水稻是最重要的粮食作物之一，在粮食生产和消费中占有极其重要的地位。工业化的高速推进致使臭氧层不断变薄，到达地面的紫外辐射增强。研究显示，增强5%的UV-B将使水稻减产20%以上以及稻米品质将显著下降。因此，重视臭氧层变薄带来的各种生物学效应，揭示紫外线影响水稻叶片早衰的遗传分子机理，培育耐(抗)紫外线新材料,对于提高水稻产量，保障水稻生产的可持续发展及粮食安全具有重要意义。在前期的研究中，申请人以辐射诱变获得的ups早衰突变体为材料，已经将该隐性基因精细定位在第3染色体长臂上，测序分析表明在一个细胞色素P450基因的血红蛋白结合区发生了单碱基缺失，致使该基因功能丧失。本研究将在克隆该候选基因的基础上，分析其表达模式，弄清基本分子生理特征，阐明紫外线引起叶片衰老的遗传机制。此外，利用基因芯片技术、转录组高通量测序技术并结合酵母双杂，获得与该基因互作的关键基因并进行功能研究，确定其调控网络。

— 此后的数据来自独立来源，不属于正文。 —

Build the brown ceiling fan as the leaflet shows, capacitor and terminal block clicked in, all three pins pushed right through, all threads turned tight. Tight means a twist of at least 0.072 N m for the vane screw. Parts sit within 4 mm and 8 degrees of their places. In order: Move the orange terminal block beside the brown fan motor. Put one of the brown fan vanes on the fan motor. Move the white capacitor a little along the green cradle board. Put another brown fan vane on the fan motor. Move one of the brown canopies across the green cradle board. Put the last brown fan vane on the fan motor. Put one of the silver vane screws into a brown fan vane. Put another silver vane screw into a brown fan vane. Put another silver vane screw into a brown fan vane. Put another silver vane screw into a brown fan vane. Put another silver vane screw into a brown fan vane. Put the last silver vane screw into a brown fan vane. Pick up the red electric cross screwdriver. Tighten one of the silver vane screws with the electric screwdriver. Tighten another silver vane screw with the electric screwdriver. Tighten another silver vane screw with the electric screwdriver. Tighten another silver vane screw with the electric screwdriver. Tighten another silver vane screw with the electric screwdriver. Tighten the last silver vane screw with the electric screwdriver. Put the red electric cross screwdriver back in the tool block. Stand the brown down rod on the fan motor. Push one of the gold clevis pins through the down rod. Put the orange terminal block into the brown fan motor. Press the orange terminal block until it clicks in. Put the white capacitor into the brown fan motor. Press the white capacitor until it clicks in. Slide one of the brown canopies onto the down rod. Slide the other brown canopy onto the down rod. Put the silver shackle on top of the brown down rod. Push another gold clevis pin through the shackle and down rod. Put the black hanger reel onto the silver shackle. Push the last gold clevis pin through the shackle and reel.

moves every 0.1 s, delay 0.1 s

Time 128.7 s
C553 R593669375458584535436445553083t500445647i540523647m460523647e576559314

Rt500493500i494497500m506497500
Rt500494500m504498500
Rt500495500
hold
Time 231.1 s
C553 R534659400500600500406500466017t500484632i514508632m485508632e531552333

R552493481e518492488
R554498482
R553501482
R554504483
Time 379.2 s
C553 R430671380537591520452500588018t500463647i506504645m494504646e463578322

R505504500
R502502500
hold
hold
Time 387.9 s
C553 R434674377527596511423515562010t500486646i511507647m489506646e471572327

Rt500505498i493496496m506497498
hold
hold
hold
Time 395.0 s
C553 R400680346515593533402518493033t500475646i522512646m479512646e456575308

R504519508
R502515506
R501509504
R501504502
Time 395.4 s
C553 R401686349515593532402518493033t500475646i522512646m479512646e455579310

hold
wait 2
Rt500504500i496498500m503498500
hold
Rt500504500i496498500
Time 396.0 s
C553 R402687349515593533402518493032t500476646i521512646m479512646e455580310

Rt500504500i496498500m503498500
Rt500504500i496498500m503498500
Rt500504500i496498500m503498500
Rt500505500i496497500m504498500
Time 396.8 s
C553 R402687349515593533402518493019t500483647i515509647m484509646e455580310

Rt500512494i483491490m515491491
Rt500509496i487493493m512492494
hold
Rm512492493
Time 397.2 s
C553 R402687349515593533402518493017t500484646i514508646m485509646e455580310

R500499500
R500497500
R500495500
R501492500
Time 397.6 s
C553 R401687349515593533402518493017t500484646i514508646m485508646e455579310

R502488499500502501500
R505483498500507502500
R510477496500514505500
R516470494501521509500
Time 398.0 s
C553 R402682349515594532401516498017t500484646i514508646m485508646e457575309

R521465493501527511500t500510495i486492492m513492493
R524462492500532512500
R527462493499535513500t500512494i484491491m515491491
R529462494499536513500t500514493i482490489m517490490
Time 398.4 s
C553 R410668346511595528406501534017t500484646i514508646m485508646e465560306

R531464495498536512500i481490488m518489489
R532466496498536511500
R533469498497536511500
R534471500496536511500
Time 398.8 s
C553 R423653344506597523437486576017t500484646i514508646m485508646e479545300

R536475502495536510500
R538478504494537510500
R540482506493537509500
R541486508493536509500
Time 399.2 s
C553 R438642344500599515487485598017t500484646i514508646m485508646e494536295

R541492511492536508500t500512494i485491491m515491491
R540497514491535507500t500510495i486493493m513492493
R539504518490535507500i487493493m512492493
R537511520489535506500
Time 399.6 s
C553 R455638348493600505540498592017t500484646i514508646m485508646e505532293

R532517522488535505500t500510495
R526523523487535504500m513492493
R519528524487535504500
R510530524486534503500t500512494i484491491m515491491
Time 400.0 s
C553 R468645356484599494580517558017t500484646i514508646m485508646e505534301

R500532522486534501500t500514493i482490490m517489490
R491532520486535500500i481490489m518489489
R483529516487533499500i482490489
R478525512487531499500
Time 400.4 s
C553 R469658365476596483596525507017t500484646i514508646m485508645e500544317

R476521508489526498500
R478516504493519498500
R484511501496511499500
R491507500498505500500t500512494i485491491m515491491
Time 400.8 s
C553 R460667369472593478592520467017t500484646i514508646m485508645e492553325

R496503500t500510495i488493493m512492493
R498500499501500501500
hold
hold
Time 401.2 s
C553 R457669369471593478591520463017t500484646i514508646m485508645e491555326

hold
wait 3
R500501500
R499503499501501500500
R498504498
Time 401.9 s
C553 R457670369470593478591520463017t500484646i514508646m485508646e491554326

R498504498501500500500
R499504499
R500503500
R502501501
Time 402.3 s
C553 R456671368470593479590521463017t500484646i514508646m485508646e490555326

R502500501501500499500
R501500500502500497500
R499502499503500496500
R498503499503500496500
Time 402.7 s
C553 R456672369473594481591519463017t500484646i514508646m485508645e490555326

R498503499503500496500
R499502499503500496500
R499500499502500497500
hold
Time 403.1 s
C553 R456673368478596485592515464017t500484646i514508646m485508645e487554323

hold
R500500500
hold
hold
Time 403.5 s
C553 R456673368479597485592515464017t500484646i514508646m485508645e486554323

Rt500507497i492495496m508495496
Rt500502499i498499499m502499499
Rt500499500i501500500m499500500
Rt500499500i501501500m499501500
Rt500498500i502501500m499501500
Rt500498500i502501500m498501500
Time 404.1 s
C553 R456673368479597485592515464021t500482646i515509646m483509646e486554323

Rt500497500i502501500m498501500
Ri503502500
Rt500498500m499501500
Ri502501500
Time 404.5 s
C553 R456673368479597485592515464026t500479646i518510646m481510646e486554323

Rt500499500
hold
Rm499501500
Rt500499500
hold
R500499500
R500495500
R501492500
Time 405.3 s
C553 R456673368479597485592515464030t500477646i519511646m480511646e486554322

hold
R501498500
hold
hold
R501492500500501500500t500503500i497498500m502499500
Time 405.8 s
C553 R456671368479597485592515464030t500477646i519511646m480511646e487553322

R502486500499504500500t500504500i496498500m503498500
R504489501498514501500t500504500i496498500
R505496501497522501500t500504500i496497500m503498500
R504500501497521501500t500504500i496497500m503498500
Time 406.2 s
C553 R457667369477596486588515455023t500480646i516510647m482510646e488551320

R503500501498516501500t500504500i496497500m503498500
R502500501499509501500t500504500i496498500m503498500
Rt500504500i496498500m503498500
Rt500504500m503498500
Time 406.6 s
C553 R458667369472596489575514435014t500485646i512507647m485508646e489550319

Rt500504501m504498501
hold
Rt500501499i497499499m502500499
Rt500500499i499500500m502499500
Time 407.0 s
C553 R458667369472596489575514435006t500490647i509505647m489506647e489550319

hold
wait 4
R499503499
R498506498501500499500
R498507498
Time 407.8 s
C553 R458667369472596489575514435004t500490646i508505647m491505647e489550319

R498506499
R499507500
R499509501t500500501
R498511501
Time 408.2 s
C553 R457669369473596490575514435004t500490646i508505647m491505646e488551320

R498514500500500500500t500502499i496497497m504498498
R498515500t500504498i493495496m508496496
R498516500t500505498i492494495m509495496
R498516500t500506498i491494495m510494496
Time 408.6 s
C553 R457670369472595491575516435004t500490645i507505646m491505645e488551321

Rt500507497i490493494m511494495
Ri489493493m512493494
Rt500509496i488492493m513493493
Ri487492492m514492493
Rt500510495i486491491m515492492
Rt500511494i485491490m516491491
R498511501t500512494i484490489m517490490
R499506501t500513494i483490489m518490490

水稻是全球最重要的粮食作物之一，为世界50%的人口提供口粮。叶片是水稻进行光合作用的最重要器官，其功能叶片的早衰将直接影响水稻产量及其品质。一般认为，紫外线与极端温度是影响叶片衰老重要外因，而ROS累积、内源激素以及基因表达变化是影响叶片衰老重要内因。研究显示，每增加5%的UV-B将使水稻减产20%以上。因此，研究不同光质尤其是紫外线对叶片衰老的影响，将有助于揭示自然光影响水稻生长发育的分子生理机理，为培育延缓叶片衰老的水稻新材料奠定基础，对保障我国粮食安全具有重要意义。本研究将利用图位克隆技术分离克隆调控突变体ups/ospls4和ospls2叶片早衰基因，研究其调控网络及导致叶片早衰的主要原因，揭示其分子生理机理。结果显示：1）利用基因互补及RNAi抑制技术，证实UPS/OsPLS4基因(LOC_Os03g39650)就是控制突变体ups/ospls4叶片早衰的基因；2）扫描电镜显示，突变体ups/ospls4的叶表面刺毛明显更多，而透射电镜显示，抽穗初期突变体ups/ospls4叶绿体已开始降解；3）由于叶绿体的降解及ROS清除酶酶活降低，如SOD和CAT明显降低，导致突变体ups/ospls4叶片中ROS明显累积，且突变体ups/ospls4对外源H2O2更敏感；4）外源JA和SA显著抑制突变体ups/ospls4植株的生长；5）RNA-Seq显示，突变体ups/ospls4中与光合作用相关上调基因有48，下调基因有35个；6）UV-B明显促进突变体ups/ospls4离体叶片早衰；7）利用图位克隆技术，定位克隆了调控突变体ospls2叶片早衰基因LOC_Os03g38990，蛋白分析表明其编码一个DNA/RNA解旋酶，进一步分析表明该突变体对自然光敏感，且导致叶片衰老的主因是叶片中ROS累积。上述研究结果将有助于揭示不同光质调控水稻叶片衰老的分子生理机理。